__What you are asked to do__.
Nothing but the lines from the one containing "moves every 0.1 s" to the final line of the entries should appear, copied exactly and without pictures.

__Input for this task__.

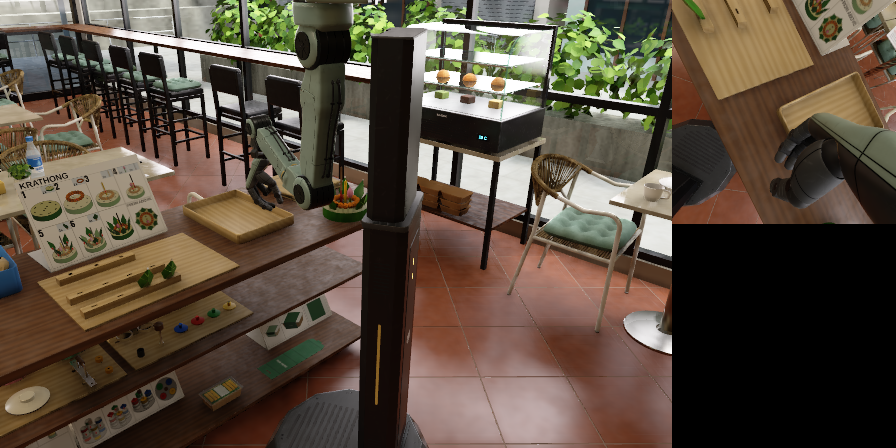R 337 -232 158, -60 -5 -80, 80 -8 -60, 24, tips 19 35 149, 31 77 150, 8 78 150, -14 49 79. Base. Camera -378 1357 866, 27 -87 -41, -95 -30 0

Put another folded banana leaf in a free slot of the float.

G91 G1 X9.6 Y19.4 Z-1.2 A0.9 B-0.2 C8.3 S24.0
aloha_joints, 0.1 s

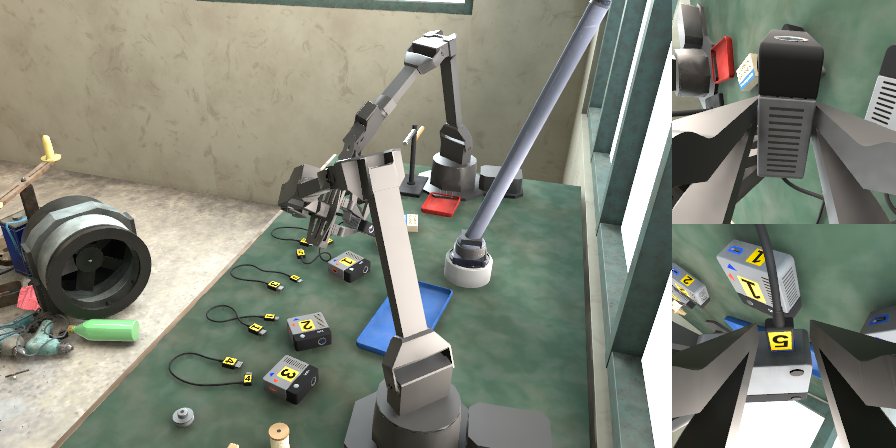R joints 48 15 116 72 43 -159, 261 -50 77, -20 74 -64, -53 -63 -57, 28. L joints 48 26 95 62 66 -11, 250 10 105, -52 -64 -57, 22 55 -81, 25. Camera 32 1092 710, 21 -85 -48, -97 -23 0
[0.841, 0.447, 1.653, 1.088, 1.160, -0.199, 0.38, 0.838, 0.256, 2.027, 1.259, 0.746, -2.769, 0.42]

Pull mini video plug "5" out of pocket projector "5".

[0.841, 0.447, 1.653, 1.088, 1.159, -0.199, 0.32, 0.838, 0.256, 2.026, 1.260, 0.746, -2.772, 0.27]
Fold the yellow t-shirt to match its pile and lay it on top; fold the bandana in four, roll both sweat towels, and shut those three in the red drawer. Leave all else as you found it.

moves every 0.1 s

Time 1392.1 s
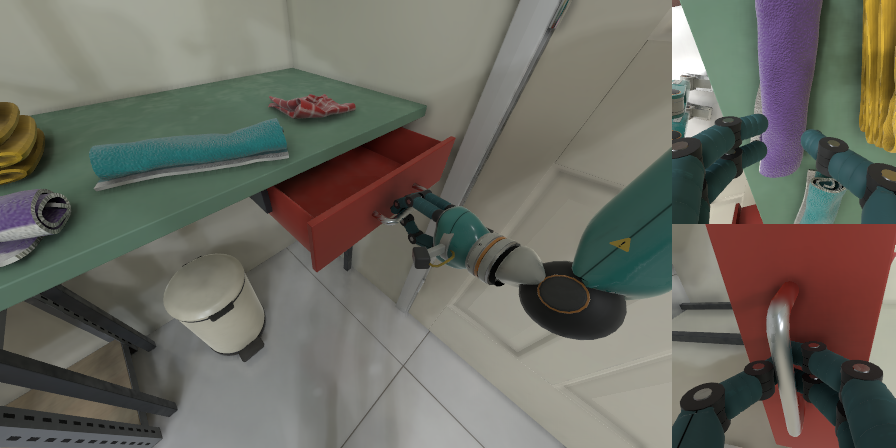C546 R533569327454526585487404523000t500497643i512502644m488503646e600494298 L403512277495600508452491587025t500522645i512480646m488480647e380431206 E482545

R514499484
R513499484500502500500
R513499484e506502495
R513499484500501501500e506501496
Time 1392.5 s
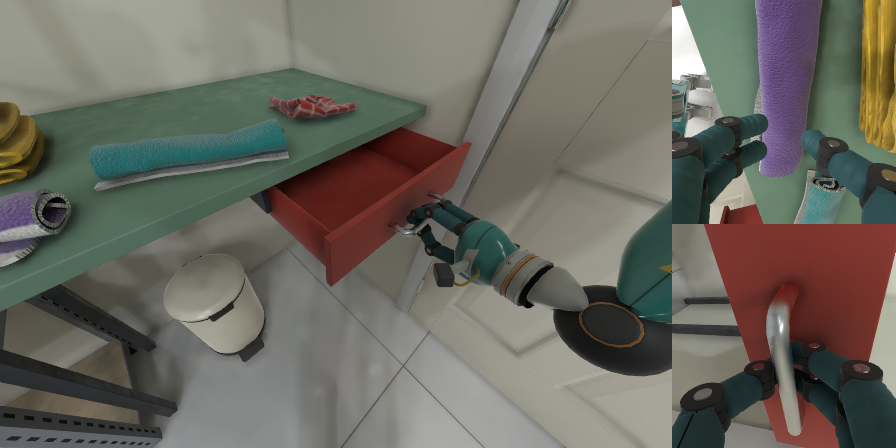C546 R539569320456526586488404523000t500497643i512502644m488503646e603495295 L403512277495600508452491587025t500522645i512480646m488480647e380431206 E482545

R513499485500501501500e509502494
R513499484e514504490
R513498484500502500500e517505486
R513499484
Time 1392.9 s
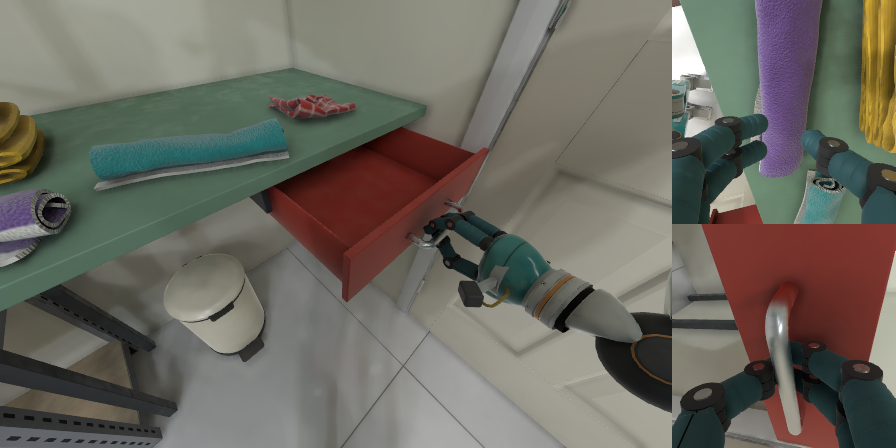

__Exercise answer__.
moves every 0.1 s

Time 1392.1 s
C546 R533569327454526585487404523000t500497643i512502644m488503646e600494298 L403512277495600508452491587025t500522645i512480646m488480647e380431206 E482545

R514499484
R513499484500502500500
R513499484e506502495
R513499484500501501500e506501496
Time 1392.5 s
C546 R539569320456526586488404523000t500497643i512502644m488503646e603495295 L403512277495600508452491587025t500522645i512480646m488480647e380431206 E482545

R513499485500501501500e509502494
R513499484e514504490
R513498484500502500500e517505486
R513499484
Time 1392.9 s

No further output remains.